The focus for you as an advisor should be on why you didn’t self-monitor to ensure you didn’t commit an infraction. The reason is usually because you were unaware that your activity was an infraction, or that you were moving too quickly to consider or recognize the activity as an infraction.

This is either a failure to educate yourself, a failure to monitor yourself, or both. Dealers rely on the first line of defence: advisors themselves. Advisors are in better hands when they are self-reliant rather than dependant on supervisory controls and processes to catch the infractions.

You should know that just because you were not aware of the illegality of the activity, or that it could constitute an infraction, you will not get a free pass from the regulator. That’s the case even if this is your first infraction — and even if you have been in the industry for decades.

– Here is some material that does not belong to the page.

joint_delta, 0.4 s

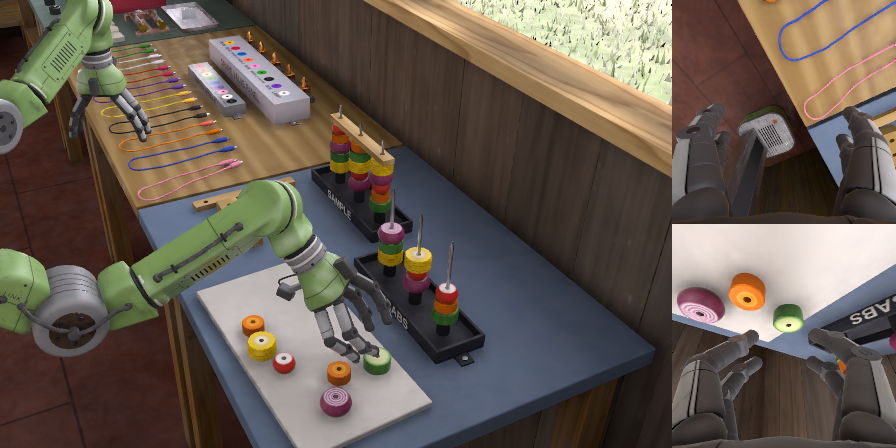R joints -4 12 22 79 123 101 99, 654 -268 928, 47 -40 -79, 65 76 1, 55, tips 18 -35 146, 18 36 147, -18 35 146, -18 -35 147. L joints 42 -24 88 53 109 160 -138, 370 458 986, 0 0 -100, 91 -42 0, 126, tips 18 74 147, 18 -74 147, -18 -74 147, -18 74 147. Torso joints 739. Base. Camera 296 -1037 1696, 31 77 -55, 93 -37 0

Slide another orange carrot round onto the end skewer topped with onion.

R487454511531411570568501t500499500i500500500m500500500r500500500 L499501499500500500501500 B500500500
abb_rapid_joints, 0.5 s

As an example, Moe, an advisor, hears from Bow, another advisor and good friend, about a company’s takeover that will be completed in the near future. Moe buys the stock for himself and for some of his clients based on this information. Moe actually didn’t give a second of thought to the source of the information, or whether this could constitute any type of infraction, including insider trading. As a result, Moe didn’t check to see if the information had been released to the public or make inquiries of the source of the information from Bow.

There are two notable issues that Moe didn’t consider in all this:

  1. Whether the information of the takeover had been disclosed generally. If the information has not been disclosed to the public and it is “material,” then that’s one element of the test for “insider trading.”
  2. Whether Bow was a “person in a special relationship with the issuer.” If you are tipped by someone in a long line of successive tippees, you may be considered a “person in a special relationship with an issuer” if you ought reasonably to have known that the information you received came from a person who was in a special relationship with the company.

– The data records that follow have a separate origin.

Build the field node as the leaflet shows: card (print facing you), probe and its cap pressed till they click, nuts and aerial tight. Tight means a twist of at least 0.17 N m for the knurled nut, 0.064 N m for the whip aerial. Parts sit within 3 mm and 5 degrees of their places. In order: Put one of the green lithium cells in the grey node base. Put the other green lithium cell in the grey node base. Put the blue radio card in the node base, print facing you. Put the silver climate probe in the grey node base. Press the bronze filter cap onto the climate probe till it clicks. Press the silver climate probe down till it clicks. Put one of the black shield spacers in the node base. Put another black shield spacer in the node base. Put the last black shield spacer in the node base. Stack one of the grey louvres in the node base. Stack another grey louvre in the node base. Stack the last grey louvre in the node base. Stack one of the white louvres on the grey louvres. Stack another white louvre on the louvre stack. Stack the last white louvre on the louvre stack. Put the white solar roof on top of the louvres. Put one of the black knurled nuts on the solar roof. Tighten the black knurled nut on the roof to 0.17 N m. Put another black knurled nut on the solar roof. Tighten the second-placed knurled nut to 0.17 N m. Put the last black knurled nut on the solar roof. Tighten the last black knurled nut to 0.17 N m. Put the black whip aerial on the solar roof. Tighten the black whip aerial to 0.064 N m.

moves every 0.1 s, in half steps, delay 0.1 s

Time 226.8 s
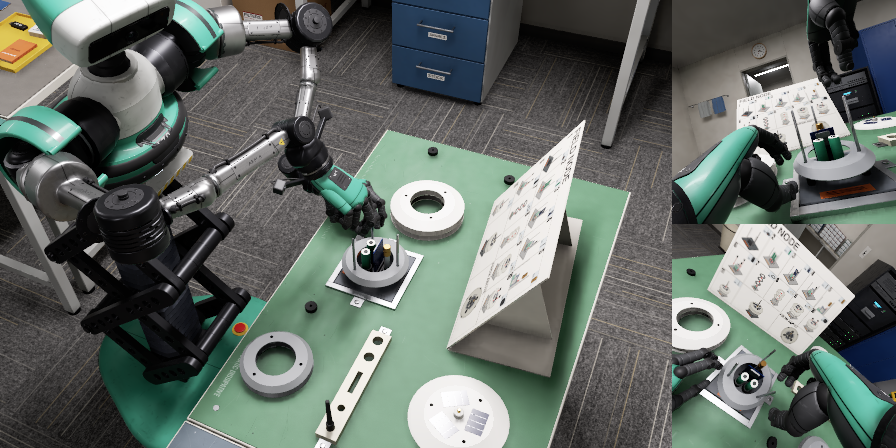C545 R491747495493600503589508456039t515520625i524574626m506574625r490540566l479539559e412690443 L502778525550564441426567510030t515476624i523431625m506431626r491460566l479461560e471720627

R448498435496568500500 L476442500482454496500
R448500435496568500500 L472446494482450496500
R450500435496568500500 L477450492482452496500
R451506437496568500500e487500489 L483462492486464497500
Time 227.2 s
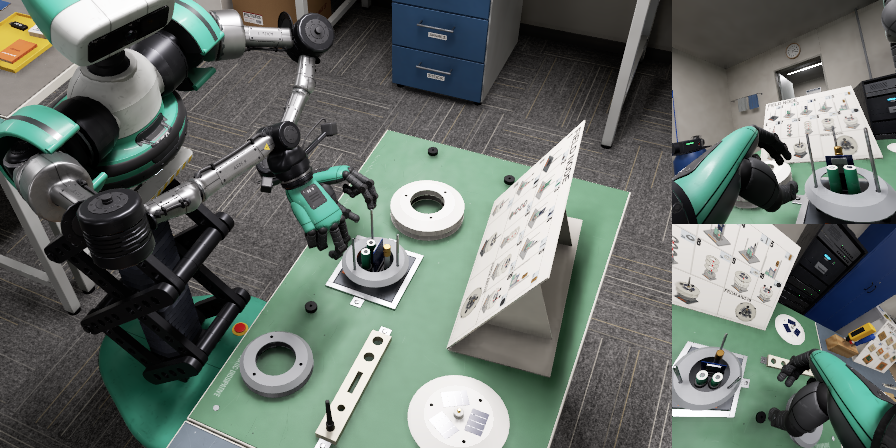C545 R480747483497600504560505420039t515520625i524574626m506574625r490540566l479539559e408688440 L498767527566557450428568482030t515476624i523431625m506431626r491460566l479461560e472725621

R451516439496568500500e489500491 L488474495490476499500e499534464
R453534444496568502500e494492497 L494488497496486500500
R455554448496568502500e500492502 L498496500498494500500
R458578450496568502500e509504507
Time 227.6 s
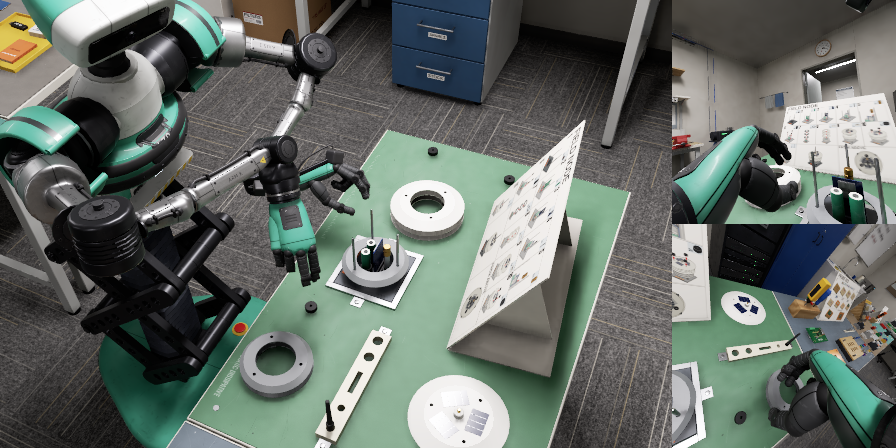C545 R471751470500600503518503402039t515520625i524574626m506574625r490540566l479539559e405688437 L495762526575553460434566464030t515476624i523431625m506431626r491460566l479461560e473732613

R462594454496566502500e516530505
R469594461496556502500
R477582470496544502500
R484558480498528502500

So, let’s say there was a person in a close relationship with the company who told someone about the takeover, and then that second person told Bow that information. Although the information was not obtained directly from someone who is considered to be an “insider” and Moe trades on it, that could fulfil the second part of the test. As a result, both Moe and Bow would be guilty of insider trading and/or tipping. In other words, a person who is “tipped” and ought reasonably to know that the source of information is a “person in a special relationship with the issuer” also becomes a “person in a special relationship with the issuer.” This can continue down a long chain of successive tippees.

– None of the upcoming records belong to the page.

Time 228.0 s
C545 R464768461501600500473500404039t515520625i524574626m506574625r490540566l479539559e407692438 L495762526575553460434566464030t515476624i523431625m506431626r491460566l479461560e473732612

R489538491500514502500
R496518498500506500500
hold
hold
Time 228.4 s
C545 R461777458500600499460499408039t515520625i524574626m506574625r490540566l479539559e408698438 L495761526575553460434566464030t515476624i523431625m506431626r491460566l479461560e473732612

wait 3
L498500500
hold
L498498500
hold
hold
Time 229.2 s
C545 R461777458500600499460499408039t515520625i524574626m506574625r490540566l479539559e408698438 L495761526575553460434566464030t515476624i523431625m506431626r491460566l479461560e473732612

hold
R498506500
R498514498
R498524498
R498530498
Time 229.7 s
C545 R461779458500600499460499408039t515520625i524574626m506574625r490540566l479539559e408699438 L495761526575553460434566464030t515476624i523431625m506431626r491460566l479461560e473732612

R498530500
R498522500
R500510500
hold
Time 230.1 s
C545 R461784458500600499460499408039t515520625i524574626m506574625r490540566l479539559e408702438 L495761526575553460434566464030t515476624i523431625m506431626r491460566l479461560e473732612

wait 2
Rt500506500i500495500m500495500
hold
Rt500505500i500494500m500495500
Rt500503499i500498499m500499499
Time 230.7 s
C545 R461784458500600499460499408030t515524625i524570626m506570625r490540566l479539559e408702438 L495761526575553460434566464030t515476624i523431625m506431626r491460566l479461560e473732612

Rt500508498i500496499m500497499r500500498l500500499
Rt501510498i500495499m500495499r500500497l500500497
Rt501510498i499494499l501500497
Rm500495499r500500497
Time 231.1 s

What if Moe says he didn’t know that he could be guilty of insider trading if he didn’t receive the information from the person with the direct relationship with the company (i.e. Moe was unaware of the law). And what if Moe also didn’t know that the information was indeed material, non-public information? The regulators might say, “Too bad.” Moe, as a professional advisor, ought to have known that if the information about the company’s takeover were true, it would likely be material. Furthermore, Moe didn’t check the source of Bow’s information to satisfy himself that it wasn’t from a person in a special relationship with the issuer.

The lesson to be learned from Moe’s situation is that advisors need to educate themselves and monitor their actions. If you fail to educate yourself of the relevant law or regulation, you may be investigated and ultimately penalized for an infraction, regardless if you knew that the trade was in violation of the law or regulation. You also need to self-monitor to ensure you’re compliant with the law or regulation. Don’t wait for your supervisor or compliance department to do this for you. This is part of your job and it will save you your reputation, licence and money.